In memory of Christine Annette Bertolina
Christine Annette Bertolina
Everything went fine for five years, but her husband came down to California and got caught at Disneyland with a joint and they put him in jail. My sister wanted to get her Canadian citizenship, but couldn't with this hanging over her so she made arrangements to give herself up, the case would be dismissed and she could return to Canada with her daughter. Her husband would join her in six months.
The day she went to court her case was postponed as her lawyer didn't show up, so my parents told her to go back to Canada, pack everything up and return and live with them while they took care of her daughter.
When she called me and told me that she wanted me to come up and see her, I was planning on calling her anyway as I had found out that our parents had her daughter and she really didn't want to leave Canada ever. I asked for her number to call her back, but she said that she would call me back in a half hour.
I waited anxiously for her to call, and five minutes past the half hour deadline she called. She sounded like she was in a "white room," there was no noise in the background and she just kept repeating to me that everything was alright.
When she didn't meet me the next day when I flew into Vancouver, I knew something was wrong and called the police. After begging them, they said that they would meet me at her apt. When I got there on the bus, there was an ambulance in the front. I rushed up the stairs. When I got to the floor she was on, two men in white uniforms met me and asked if I was Brandi. I said yes, I figured that they were going to tell me that my sister needed to go to the hospital and that she had overdosed. Instead they said, "Your sister is dead." I told her that was impossible, " I had spoken to her last night." They replied, "She died last night."
I went out of my mind. I wanted to see her, but they wouldn't let me. I called my father in California hysterical and he asked to speak to the police there. He spoke to them and then told me to find a place to stay. Some neighbors who were friends of my sister took me in.
The next day, a grief counselor, paid for by the government, called me on these people's phone, picked me up, took me to the hospital and I got something to calm me down, for Free! I was shocked and told him that would never happen in the US. I was so impressed with this service and it was what saved me. I could see that the Canadian government really cared about people, not just their citizens and could understand why my sister had been so happy up there and had made a life for her family there and would not want to go back to the US.
I found out she died of an overdose of ecstasy. In those days called MDMA.
I still miss her, her daughter was adopted by my sister, the husband was allowed out of jail to come to his wife's funeral and many years later reunited with his daughter.
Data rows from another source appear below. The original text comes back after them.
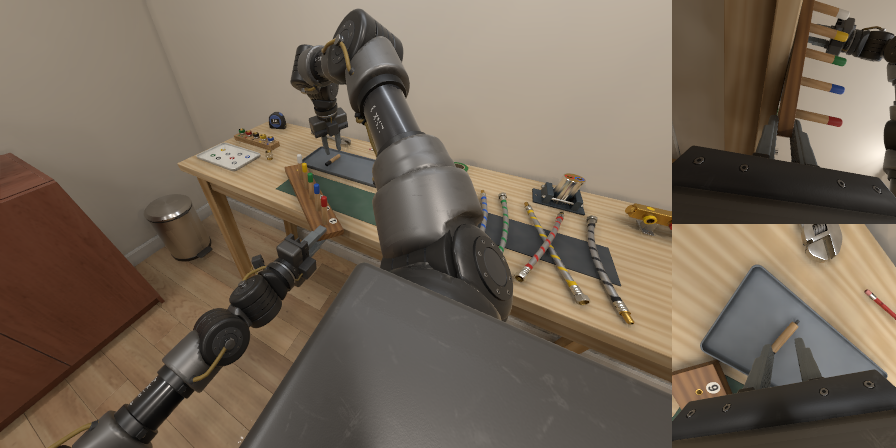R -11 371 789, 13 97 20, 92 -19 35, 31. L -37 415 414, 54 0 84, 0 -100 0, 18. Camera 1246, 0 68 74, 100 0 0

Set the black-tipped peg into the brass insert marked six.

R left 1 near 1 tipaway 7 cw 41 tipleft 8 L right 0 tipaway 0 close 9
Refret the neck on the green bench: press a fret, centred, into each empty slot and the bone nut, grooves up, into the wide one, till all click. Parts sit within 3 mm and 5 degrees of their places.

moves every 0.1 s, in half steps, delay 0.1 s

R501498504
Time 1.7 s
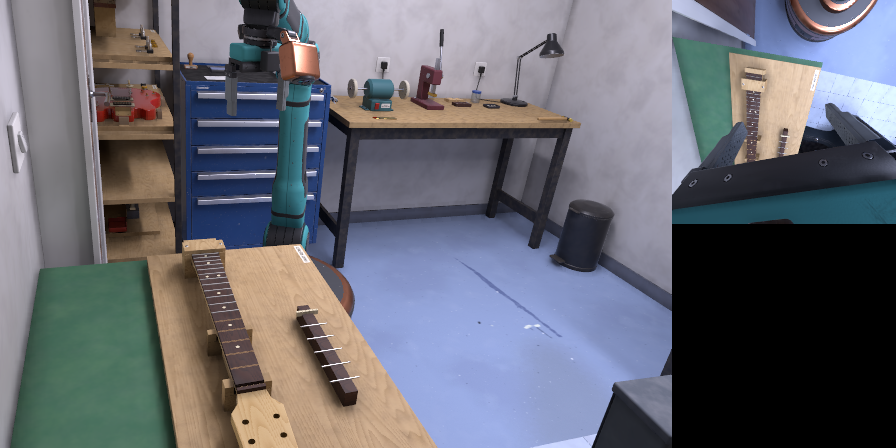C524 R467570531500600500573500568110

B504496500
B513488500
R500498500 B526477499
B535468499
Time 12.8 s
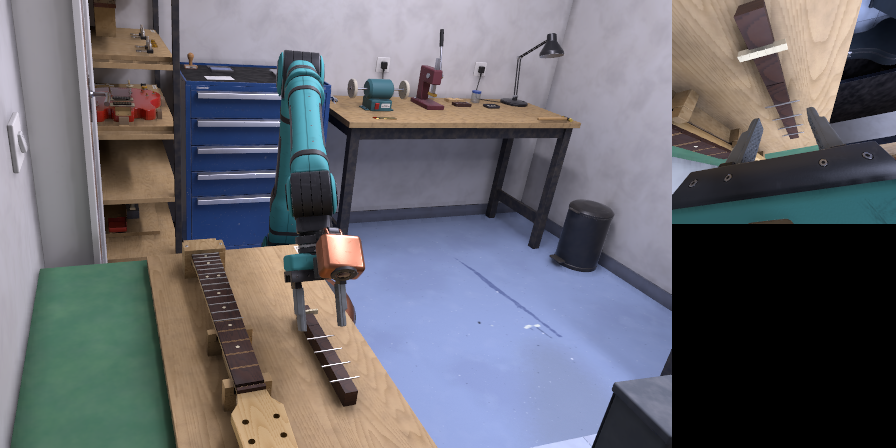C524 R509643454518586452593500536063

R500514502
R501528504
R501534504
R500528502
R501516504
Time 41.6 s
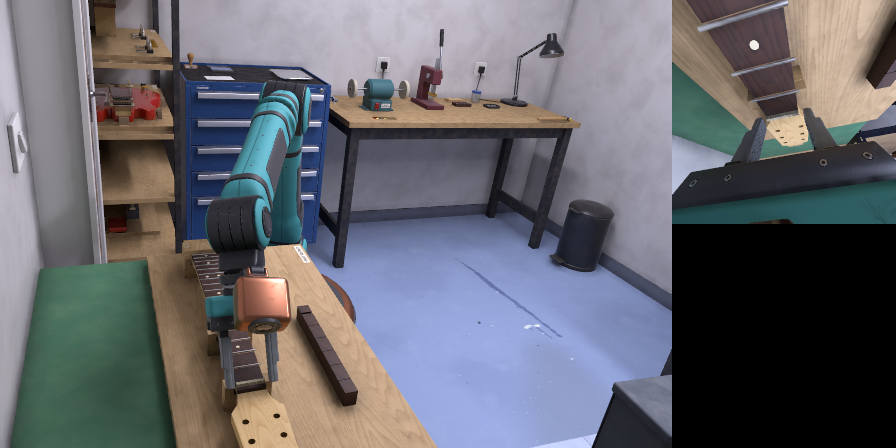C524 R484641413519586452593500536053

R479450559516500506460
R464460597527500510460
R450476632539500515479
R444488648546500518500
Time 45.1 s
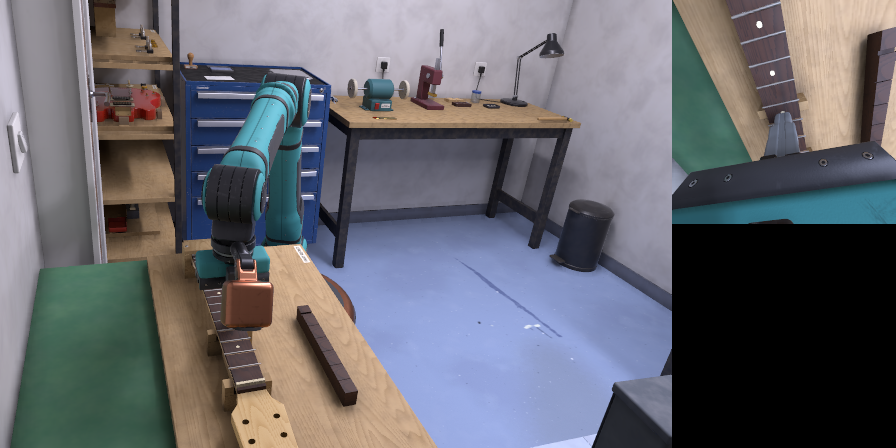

I lost 10 lbs in the month following her death, I could't sleep. My father went to her grave for many months after her death and talked to her, my grandmother died six months after my sister, we all believe it was from grief. My mother never got over her death and wondered all of her life, what she could have done to help her. Her daughter still struggles with the loss of her mother.
How could this have been avoided? To me, a big part of the blame goes to US law's severely inflated penalties for marijuana. The lawyer who was supposed to be in court and never showed up, shares part of the blame.